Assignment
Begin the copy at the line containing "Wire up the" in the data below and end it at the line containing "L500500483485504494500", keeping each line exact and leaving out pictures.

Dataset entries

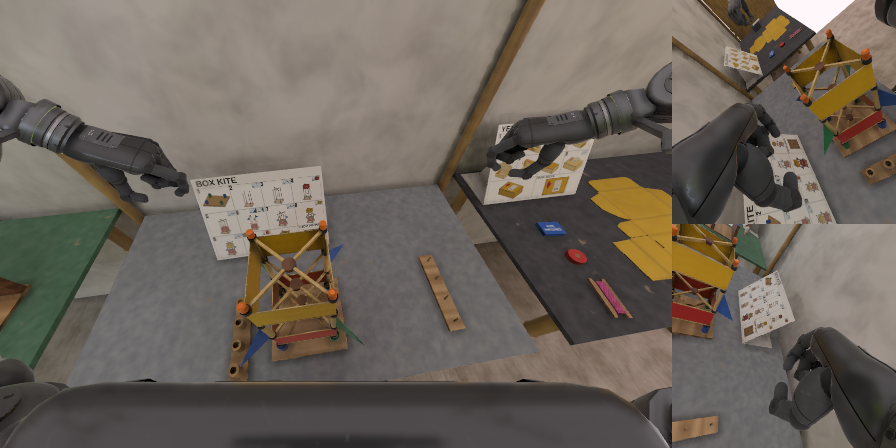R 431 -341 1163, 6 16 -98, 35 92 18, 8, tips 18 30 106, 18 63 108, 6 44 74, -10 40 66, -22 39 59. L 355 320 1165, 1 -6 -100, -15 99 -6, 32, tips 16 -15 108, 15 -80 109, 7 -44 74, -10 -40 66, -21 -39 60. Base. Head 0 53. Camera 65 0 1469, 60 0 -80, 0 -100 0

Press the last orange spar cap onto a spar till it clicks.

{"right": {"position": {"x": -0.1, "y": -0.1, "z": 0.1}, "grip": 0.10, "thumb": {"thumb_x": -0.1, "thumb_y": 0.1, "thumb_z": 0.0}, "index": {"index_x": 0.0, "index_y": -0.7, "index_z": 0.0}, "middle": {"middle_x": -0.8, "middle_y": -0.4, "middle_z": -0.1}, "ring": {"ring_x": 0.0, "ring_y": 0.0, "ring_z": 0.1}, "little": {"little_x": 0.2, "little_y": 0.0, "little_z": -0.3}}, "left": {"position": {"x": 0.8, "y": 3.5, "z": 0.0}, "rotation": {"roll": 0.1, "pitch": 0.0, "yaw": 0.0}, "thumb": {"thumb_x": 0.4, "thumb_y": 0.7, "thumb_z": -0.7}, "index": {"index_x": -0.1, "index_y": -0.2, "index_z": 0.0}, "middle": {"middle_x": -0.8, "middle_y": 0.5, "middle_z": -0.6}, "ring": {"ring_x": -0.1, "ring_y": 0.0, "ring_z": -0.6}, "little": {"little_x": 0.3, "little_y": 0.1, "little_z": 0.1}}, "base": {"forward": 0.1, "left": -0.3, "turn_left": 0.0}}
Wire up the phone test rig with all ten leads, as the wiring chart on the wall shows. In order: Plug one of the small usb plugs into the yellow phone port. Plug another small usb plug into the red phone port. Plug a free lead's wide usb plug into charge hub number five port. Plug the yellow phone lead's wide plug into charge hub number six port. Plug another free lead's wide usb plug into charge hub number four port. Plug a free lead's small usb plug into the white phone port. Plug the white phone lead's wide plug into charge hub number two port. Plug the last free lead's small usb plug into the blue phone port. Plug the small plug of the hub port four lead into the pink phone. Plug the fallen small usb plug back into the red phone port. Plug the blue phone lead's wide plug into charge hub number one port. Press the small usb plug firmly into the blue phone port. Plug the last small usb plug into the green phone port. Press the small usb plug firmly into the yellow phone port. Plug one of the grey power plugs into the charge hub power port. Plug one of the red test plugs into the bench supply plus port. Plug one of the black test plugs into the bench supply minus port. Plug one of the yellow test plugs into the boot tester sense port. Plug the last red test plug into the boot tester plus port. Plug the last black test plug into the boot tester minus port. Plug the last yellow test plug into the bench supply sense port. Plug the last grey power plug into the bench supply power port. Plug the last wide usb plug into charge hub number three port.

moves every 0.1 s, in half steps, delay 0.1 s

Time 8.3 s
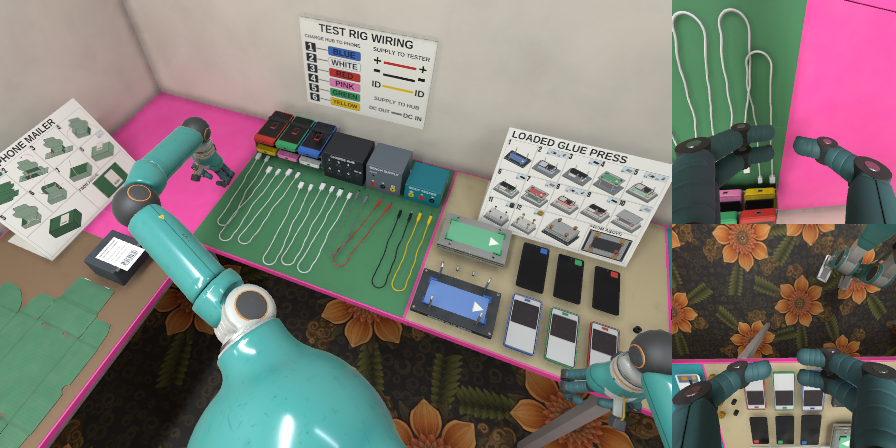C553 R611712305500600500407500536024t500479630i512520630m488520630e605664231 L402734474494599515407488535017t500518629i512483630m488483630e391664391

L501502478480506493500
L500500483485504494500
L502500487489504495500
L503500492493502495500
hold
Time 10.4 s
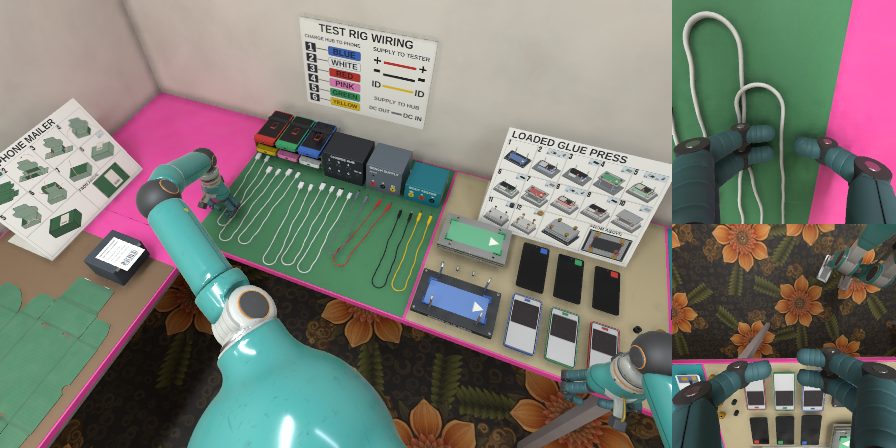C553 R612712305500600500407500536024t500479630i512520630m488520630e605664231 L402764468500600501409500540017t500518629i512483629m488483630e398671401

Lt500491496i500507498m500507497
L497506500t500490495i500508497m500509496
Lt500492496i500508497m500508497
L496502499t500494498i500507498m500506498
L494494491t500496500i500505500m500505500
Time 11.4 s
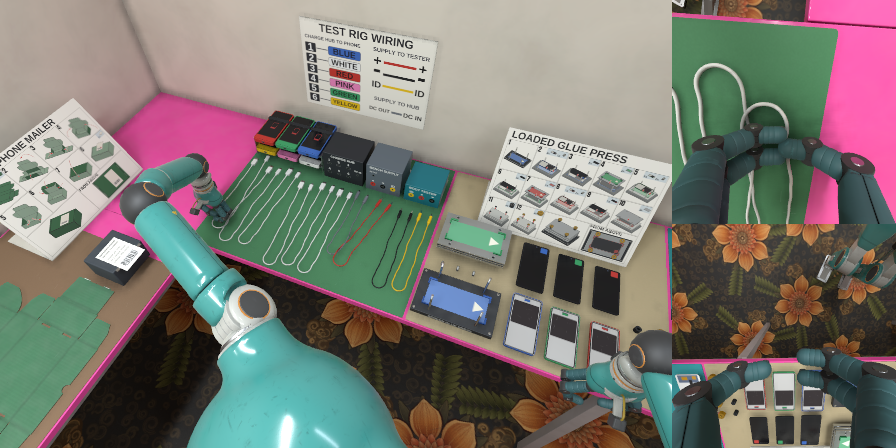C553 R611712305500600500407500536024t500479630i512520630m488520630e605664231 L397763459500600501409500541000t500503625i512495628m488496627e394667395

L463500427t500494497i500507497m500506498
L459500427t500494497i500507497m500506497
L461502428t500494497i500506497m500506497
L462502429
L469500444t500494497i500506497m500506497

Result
Wire up the phone test rig with all ten leads, as the wiring chart on the wall shows. In order: Plug one of the small usb plugs into the yellow phone port. Plug another small usb plug into the red phone port. Plug a free lead's wide usb plug into charge hub number five port. Plug the yellow phone lead's wide plug into charge hub number six port. Plug another free lead's wide usb plug into charge hub number four port. Plug a free lead's small usb plug into the white phone port. Plug the white phone lead's wide plug into charge hub number two port. Plug the last free lead's small usb plug into the blue phone port. Plug the small plug of the hub port four lead into the pink phone. Plug the fallen small usb plug back into the red phone port. Plug the blue phone lead's wide plug into charge hub number one port. Press the small usb plug firmly into the blue phone port. Plug the last small usb plug into the green phone port. Press the small usb plug firmly into the yellow phone port. Plug one of the grey power plugs into the charge hub power port. Plug one of the red test plugs into the bench supply plus port. Plug one of the black test plugs into the bench supply minus port. Plug one of the yellow test plugs into the boot tester sense port. Plug the last red test plug into the boot tester plus port. Plug the last black test plug into the boot tester minus port. Plug the last yellow test plug into the bench supply sense port. Plug the last grey power plug into the bench supply power port. Plug the last wide usb plug into charge hub number three port.

moves every 0.1 s, in half steps, delay 0.1 s

Time 8.3 s
C553 R611712305500600500407500536024t500479630i512520630m488520630e605664231 L402734474494599515407488535017t500518629i512483630m488483630e391664391

L501502478480506493500
L500500483485504494500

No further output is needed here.